A partir desse dia da piada ruim na van, eu pensei bem a respeito e comecei a criar o que eu chamo de "Teoria da Fonte". Ela não serve só para o humor, mas para vários aspectos das relações sociais. Eis a Teoria:

"A sua opinião e reação a um determinado fato é impossível de ser desassociado aos seus sentimentos e opiniões sobre o agente/autor e influi muito mais do que nossa consciência deixa perceber".

Complicou? Exemplificamos: Uma pessoa é traída pelo namorado. A partir de agora, esse namorado é um cretino, um canalha, não tem coração e nada justifica a traição. Se ele estava infeliz, que largasse primeiro, oras!. Ao mesmo tempo, uma amiga dessa primeira pessoa trai o namorado. E essa amiga é tudo na vida dessa pessoa. Agora, ela vai e diz à amiga - inconsolável porque o namorado descobriu a traição e não pensou duas vezes em terminar tudo - que essas coisas acontecem, que ela teve um momento de fraqueza, e que o namorado traído não só deu motivos para ser traído como também por mais grave que achasse aquilo, não deveria largar a pessoa assim de qualquer maneira.

Bipolaridade? Dois pesos e duas medidas? Não, só a Teoria da Fonte. Se você for questionar a diferença de comportamento para duas situações iguais, a pessoa irá dizer que uma coisa não tem nada a ver com a outra. Pra nós, que vemos de fora toda a situação, são duas traições iguais. Para a menina em observação, temos de um lado um cara que vacilou com ela e uma amiga que é tudo na vida dela e que não a causou mal algum.

É um mal? Sim. Acabará com o mundo? Não.
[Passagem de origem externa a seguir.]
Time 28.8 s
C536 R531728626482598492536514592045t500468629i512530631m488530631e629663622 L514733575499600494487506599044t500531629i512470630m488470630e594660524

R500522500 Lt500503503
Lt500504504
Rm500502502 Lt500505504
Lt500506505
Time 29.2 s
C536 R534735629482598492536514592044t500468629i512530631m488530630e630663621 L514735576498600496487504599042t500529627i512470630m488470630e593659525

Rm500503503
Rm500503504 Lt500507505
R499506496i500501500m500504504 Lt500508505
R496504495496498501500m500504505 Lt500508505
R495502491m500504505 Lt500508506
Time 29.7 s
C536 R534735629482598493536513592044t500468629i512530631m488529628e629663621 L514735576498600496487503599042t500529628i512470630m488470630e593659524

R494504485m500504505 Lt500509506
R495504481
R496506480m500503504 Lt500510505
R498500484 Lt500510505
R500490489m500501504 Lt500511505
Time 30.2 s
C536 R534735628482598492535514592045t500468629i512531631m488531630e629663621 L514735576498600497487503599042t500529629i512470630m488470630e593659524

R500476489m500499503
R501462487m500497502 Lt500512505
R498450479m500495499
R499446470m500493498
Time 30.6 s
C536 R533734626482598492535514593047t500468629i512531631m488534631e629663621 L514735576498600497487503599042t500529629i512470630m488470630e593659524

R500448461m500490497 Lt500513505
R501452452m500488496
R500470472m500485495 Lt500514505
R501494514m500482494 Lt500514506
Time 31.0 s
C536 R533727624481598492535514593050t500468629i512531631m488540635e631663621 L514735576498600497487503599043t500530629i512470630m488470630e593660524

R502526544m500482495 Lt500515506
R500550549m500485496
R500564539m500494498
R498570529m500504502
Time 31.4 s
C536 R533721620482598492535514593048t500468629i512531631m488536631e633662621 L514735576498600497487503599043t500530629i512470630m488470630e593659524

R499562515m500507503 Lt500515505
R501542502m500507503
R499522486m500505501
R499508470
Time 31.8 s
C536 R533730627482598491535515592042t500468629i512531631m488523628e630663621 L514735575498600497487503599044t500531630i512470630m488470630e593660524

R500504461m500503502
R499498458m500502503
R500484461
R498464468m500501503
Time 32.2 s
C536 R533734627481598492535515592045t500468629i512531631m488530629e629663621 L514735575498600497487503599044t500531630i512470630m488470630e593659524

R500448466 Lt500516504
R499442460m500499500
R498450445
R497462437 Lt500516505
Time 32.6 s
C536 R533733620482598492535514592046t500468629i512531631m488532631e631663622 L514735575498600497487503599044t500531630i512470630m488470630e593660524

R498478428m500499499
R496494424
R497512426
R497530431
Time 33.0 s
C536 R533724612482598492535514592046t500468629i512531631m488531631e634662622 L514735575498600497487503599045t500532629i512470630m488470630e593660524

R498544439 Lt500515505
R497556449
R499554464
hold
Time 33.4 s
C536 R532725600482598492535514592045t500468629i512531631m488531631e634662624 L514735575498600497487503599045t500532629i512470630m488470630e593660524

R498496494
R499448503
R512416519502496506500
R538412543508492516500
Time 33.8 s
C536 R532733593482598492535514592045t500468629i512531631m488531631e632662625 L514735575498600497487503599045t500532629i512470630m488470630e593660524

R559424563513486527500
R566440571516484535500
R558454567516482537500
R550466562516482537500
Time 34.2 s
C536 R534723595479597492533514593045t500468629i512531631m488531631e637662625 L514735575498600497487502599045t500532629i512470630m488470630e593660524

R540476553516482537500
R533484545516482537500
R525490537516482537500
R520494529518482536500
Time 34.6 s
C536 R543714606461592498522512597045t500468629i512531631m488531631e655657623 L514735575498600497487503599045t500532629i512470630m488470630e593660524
O mundo sempre existiu assim. A Teoria da Fonte explica basicamente todas as relações humanas, principalmente das pessoas mais dramáticas e que gostam de transparecer aos outros o que estão sentindo, porque é assim que as coisas ficam mais evidentes. Eu não sou nenhum mestre zen como alguns amigos dizem, mas gosto muito de uma menina que me ajudou num momento difícil da vida, e eles a odeiam e vivem falando mal dela, e me perguntando como eu a aguento. Eu os entendo, eles não tiveram com ela uma reação tão próxima como eu tive, e por isso a criticam até em coisas que fazem igual. Ao memso tempo, odiava uma pessoa desde 2005 e ficava vendo nas fotos dela do orkut traços de loucura. Aí fiz as pazes com ela no começo do ano e comecei a perceber a beleza de seu sorriso e de seus olhos, que eram rigorosamente os mesmos, mas pareciam ocultos para mim.

Mas e aí, tem tratamento? Tratamento não tem porque não é uma doença, mas existe um exercício que vai fazer você se surpreender do quanto de Teoria da Fonte existe dentro de você e você nunca percebeu:

Pegue uma pessoa que você esteja odiando no momento, pode ser o caixa do supermercado que errou o troco, o segurança de boate que não te tratou devidamente ou o seu irmão que acabou de aprontar alguma com você. Beleza. Agora SEJA essa pessoa. tente se colocar no lugar dela, o que está em jogo aqui é um exercício de empatia que você precisa se ver com olhos que não são os seus, uma visão de fora. Se fosse outra pessoa que fizesse o que você fez, você aguentaria? Nessa brincadeira, uma regra é de suma importância. Você tem que se jogar no lugar da pessoa até descobrir o que a motivou a agir assim. E não vale enquanto suas respostas forem "por maldade" ou "de sacanagem". Não, não existe uma KGB só para te perseguir, eu te juro, você nem é tão importante assim para o mundo. SEJA a pessoa e tente achar os motivos da pessoa. Garanto que você vai se surpreender ao se olhar sem as amarras da proteção.